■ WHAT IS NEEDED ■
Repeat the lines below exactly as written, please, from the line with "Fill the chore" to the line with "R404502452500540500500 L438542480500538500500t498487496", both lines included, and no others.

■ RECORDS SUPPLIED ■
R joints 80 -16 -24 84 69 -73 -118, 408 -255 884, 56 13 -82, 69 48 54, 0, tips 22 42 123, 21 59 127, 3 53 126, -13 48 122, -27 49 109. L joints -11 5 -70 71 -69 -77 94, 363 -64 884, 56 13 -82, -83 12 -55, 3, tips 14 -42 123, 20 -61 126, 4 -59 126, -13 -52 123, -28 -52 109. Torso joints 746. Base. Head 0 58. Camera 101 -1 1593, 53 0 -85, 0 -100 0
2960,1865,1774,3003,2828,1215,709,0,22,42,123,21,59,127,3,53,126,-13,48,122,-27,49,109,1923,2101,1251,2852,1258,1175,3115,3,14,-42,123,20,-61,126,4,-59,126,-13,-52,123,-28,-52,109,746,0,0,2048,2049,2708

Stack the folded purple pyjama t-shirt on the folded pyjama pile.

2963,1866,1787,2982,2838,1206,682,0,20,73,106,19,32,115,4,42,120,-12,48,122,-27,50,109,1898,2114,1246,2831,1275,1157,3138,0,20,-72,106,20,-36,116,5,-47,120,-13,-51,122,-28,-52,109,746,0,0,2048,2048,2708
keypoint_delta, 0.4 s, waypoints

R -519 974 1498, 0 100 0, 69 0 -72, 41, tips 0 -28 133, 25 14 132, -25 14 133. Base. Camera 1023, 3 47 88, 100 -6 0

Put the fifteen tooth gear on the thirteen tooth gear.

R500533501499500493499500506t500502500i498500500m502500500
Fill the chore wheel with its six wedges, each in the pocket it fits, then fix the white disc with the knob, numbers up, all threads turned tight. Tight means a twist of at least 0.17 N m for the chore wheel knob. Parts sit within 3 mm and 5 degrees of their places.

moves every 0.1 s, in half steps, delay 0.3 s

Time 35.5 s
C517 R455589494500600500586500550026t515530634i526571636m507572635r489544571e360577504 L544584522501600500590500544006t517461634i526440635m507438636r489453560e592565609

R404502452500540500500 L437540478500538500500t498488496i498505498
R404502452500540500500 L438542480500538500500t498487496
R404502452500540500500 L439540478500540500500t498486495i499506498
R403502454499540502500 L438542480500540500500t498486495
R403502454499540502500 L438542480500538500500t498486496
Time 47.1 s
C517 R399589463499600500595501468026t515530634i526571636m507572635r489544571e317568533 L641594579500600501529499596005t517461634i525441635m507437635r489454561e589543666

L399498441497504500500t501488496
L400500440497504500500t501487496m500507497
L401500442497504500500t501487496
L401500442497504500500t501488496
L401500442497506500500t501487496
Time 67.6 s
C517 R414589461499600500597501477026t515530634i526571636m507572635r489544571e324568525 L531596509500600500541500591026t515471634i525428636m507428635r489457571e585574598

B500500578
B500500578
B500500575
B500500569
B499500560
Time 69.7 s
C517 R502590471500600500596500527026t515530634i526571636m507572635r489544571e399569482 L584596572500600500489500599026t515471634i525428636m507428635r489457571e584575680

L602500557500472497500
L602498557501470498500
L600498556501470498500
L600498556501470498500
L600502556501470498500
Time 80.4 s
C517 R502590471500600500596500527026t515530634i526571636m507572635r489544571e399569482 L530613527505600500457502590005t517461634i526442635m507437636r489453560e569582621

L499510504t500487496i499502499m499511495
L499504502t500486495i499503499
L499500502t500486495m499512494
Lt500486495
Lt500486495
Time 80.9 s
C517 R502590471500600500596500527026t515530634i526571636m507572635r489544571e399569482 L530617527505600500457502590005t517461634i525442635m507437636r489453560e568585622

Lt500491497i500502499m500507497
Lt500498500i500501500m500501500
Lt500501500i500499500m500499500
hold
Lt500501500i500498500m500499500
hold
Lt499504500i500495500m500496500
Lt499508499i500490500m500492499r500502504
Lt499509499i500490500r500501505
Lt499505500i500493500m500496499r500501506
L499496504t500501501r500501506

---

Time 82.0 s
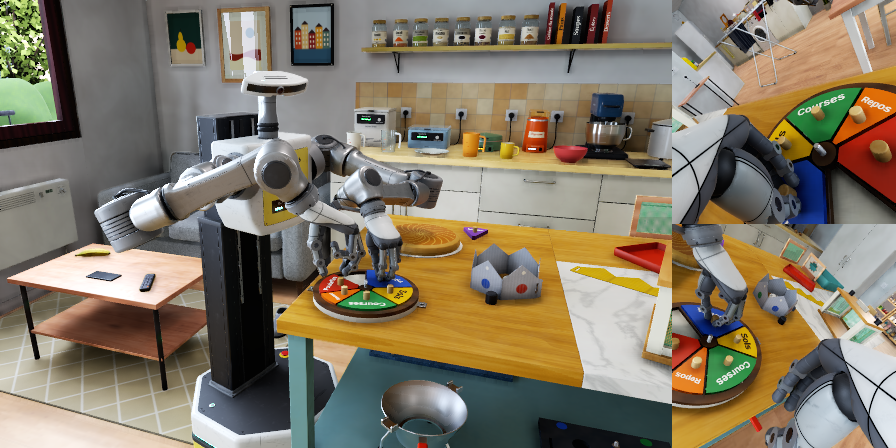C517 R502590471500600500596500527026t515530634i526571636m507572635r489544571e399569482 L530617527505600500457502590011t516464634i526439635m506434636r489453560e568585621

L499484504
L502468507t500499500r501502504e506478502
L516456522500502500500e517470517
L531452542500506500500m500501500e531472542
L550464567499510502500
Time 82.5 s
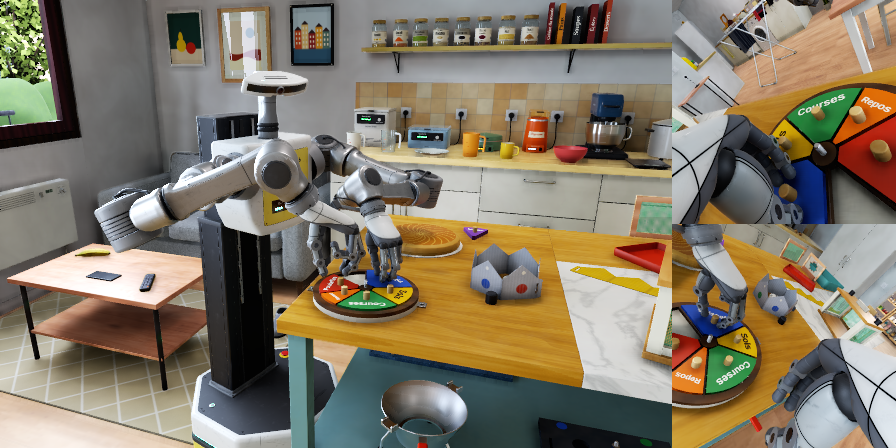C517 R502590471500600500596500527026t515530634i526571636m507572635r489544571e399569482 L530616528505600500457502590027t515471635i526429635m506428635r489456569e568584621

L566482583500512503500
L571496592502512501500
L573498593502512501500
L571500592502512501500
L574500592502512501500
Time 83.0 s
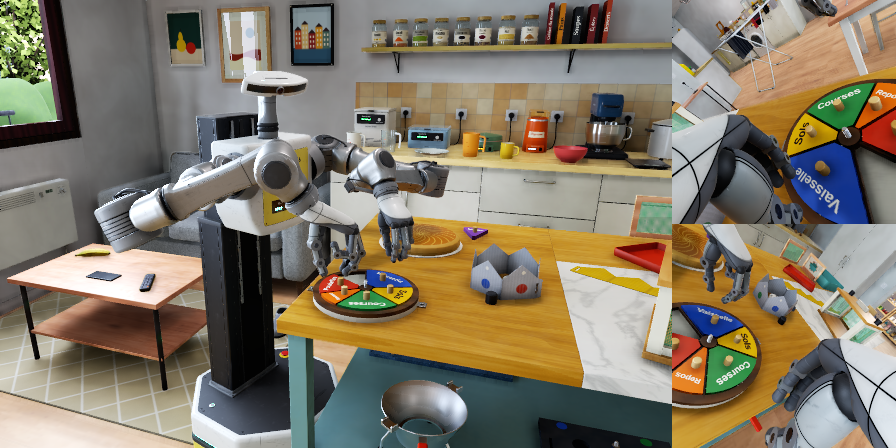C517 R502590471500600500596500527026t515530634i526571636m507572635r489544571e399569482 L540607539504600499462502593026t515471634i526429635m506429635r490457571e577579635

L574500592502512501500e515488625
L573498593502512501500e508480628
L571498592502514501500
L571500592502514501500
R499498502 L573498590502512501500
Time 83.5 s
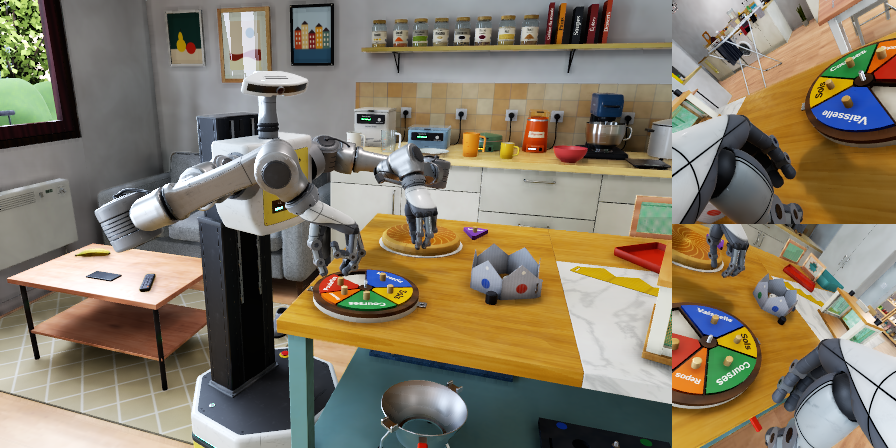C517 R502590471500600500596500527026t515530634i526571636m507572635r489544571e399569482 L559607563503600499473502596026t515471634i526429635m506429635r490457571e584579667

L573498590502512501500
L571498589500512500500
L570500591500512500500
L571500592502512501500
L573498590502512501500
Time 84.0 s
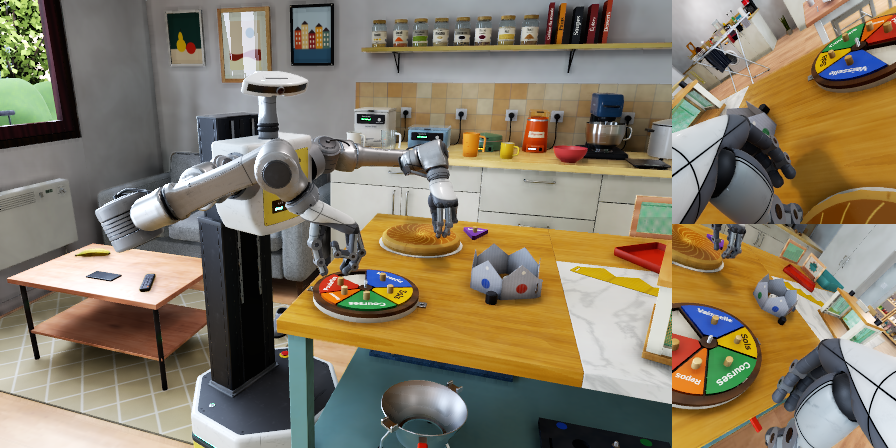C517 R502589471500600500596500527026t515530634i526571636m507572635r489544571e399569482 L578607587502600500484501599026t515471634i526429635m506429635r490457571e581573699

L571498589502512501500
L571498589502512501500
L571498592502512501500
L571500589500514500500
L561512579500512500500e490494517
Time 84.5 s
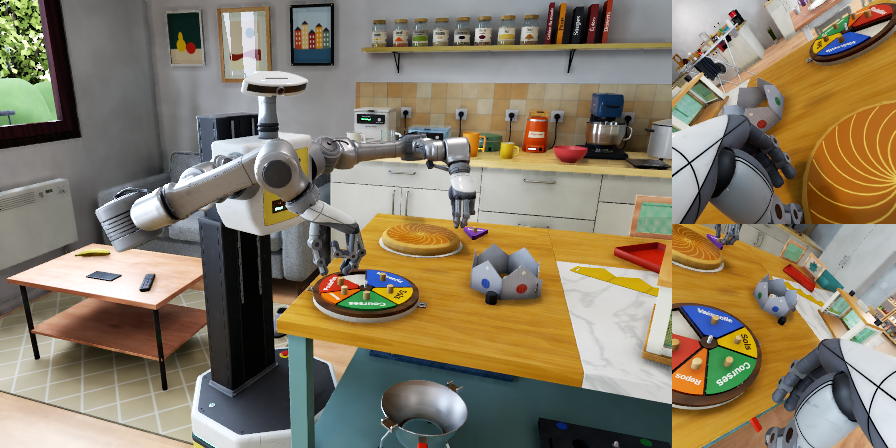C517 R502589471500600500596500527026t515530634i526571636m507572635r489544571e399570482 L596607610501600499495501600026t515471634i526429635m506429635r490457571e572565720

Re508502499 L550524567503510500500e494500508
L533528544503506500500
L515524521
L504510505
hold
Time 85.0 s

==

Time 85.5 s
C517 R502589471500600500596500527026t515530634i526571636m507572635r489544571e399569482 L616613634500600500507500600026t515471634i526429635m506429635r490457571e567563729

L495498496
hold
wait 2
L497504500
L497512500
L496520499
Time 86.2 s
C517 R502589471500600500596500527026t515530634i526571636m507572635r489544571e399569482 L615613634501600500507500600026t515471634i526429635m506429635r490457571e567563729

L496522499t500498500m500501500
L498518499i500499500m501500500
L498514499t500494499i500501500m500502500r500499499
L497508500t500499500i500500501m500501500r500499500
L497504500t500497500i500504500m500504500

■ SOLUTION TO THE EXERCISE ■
Fill the chore wheel with its six wedges, each in the pocket it fits, then fix the white disc with the knob, numbers up, all threads turned tight. Tight means a twist of at least 0.17 N m for the chore wheel knob. Parts sit within 3 mm and 5 degrees of their places.

moves every 0.1 s, in half steps, delay 0.3 s

Time 35.5 s
C517 R455589494500600500586500550026t515530634i526571636m507572635r489544571e360577504 L544584522501600500590500544006t517461634i526440635m507438636r489453560e592565609

R404502452500540500500 L437540478500538500500t498488496i498505498
R404502452500540500500 L438542480500538500500t498487496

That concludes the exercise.